Datenschutz betrifft uns alle. Seit knapp einem Jahr mehr denn je. Ob Einkauf oder Arztbesuch: Wir müssen die Aushändigung unserer Daten quittieren. Gleichzeitig rüsten wir uns mit mobilen Wanzen aus und geben alles in Netzwerken preis. Die meisten Menschen warten nicht mehr auf weitere Bespitzelungs-Vorstöße seitens des Staates und der Instutitionen; sie geben alles freiwillig preis. Das menschliche Leben wird so zu einer komplett öffentlichen Veranstaltung in einer Gesellschaft der Voyeure und Exhibitionisten.

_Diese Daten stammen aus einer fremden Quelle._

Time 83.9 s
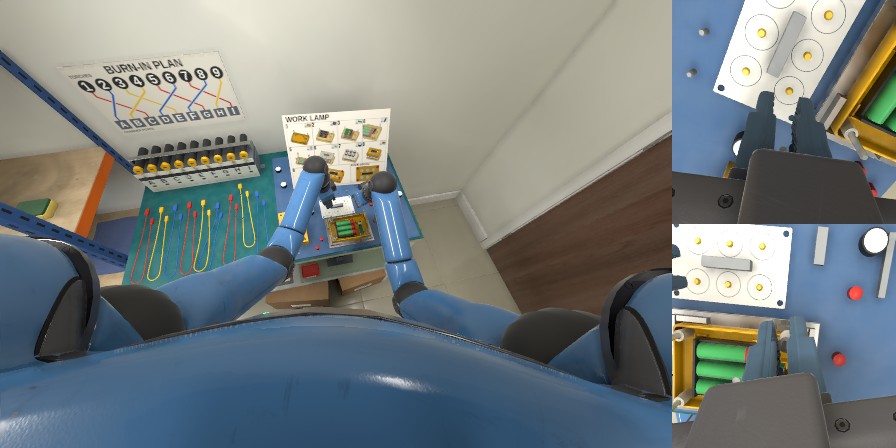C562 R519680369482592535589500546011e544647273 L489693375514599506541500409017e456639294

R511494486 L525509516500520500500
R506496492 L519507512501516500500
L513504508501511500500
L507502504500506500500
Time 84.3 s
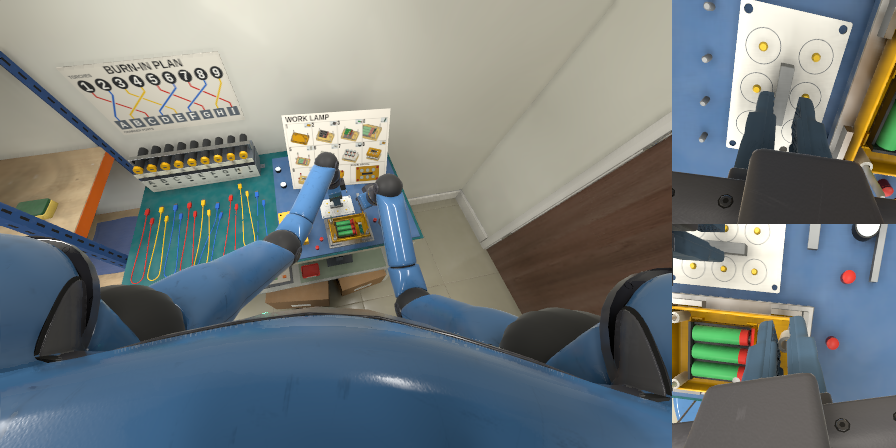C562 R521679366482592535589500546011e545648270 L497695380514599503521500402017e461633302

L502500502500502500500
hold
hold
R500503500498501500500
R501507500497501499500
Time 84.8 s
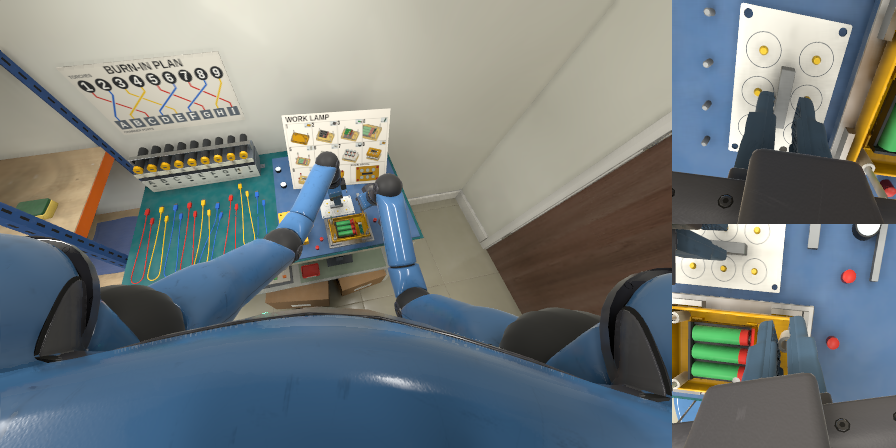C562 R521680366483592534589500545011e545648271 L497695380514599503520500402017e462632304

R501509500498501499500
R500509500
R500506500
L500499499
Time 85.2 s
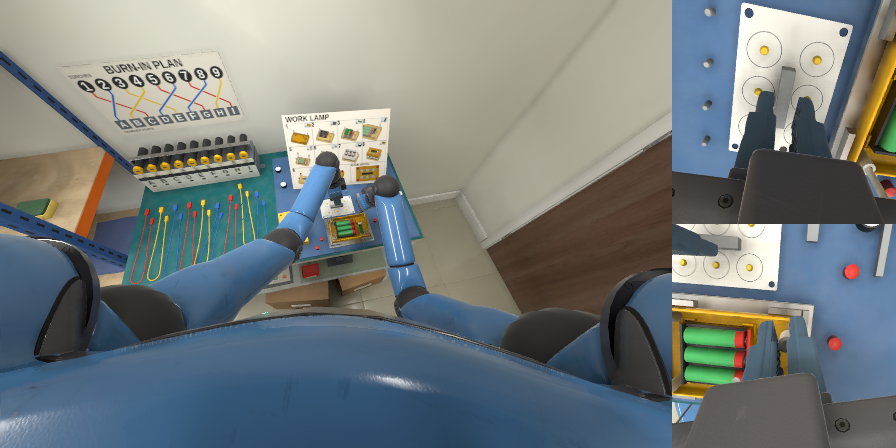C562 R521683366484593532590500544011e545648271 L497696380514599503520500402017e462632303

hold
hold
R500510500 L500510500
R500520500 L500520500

Mein bürgerliches Leben als Arbeitnehmer verbringe ich in der Verwaltung eines Krankenhauses. Datenschutz ist ja von jeher ein großes Thema im Gesundheitswesen. Die Datenschutzgrundverordnung (DSGVO) hat aber freilich auch dort für mehr Papieraufwand gesorgt. Das Arztgeheimnis ist empfindlich, geraten Daten in falsche Hände, kann das unangenehm bis teuer werden. Um sich abzusichern, holt jeder vorab allerlei Unterschriften zur Erlaubnis der Datenübermittlung ein. Ob nun Arztbericht oder Reha-Antrag: Die Daten eines Patienten gehören zunächst ihm. Falls er sie zur Behandlung abtreten muss, heißt das für ihn: Unterschreiben, unterschreiben und — ja genau — unterschreiben.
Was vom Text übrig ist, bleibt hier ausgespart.